Closed sim-azan closed 3 years ago

sim-azan commented 3 years ago

Hi, I have been trying to run the Docker-compose.yml, but had to change the librdkafka to the latest v1.6.1 and also for confluent-kafka to v1.6.0 However I keep getting the same error, no matter if I build the packages from source or install from apt-get. The errors reads like below: File "/usr/local/lib/python3.7/dist-packages/confluent_kafka/deserializing_consumer.py", line 19, in bgpstream-update-rrc10_1 | from confluent_kafka.cimpl import Consumer as _ConsumerImpl bgpstream-update-rrc10_1 | ImportError: /usr/local/lib/python3.7/dist-packages/confluent_kafka/cimpl.cpython-37m-x86_64-linux-gnu.so: undefined symbol: rd_kafka_consumer_group_metadata_write

Could it be that the code only works with older librdkafka versions? If so could you please mention which confluent-kafka version and librdkafka is this code tested on? Thank you

romain-fontugne commented 3 years ago

Hi, Yes, it seems to be some incompatibilities with kafka. I don't use the docker image, I run the python code directly as mentioned in the readme. Have you tried that?

romain-fontugne commented 3 years ago

The version of kafka we use is 2.2.0

sim-azan commented 3 years ago

Hi, Yes, it seems to be some incompatibilities with kafka. I don't use the docker image, I run the python code directly as mentioned in the readme. Have you tried that?

I tried running the code for eg for produce_bgpdata.py However get the same error as the docker image as mentioned in issue above. I use the latest libdrkafka + confluentkafka packages built from source. I also assumed this code was tested on version 1.5.0 for libdrkafka and also tried to install that but same errors result. If you could please mention what version of libdrkafka + confluentkafka are being used by you? Thanks

romain-fontugne commented 3 years ago

I use confluent community software 5.2.1 which comes with kafka 2.2.0-cp2. I have run that code on several versions of libdrkafka.

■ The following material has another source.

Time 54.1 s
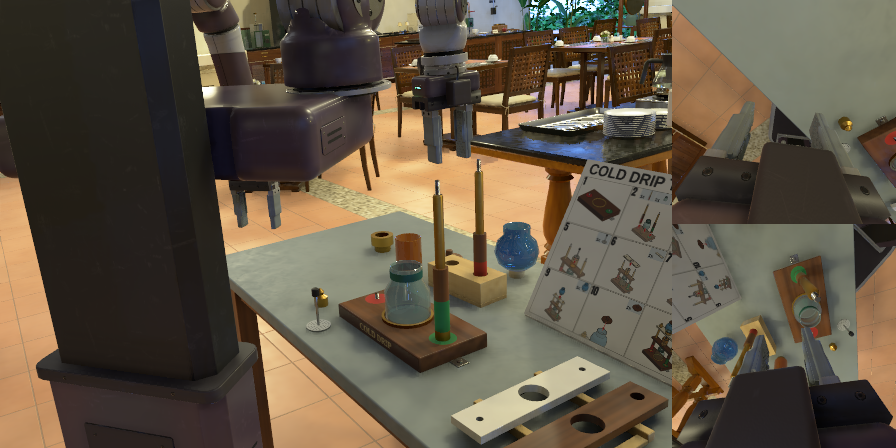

But I think the problem comes from your install. The error happens in confluent_kafka/deserializing_consumer.py. By the way to run the code you need bgp data in your kafka. The code we are using to fetch bgp data and push it to kafka is here: https://github.com/InternetHealthReport/kafka-toolbox/blob/master/bgp/producers/bgpstream2.py

I should add that to the readme!

sim-azan commented 3 years ago

Hi thanks for this. I am struggling trying to understand the run order of the code. My goal is to fetch AS hegemony. So I start with produce_bgpdata to get data for a certain collector and timestamp. How should I proceed from there to get AS hegemony?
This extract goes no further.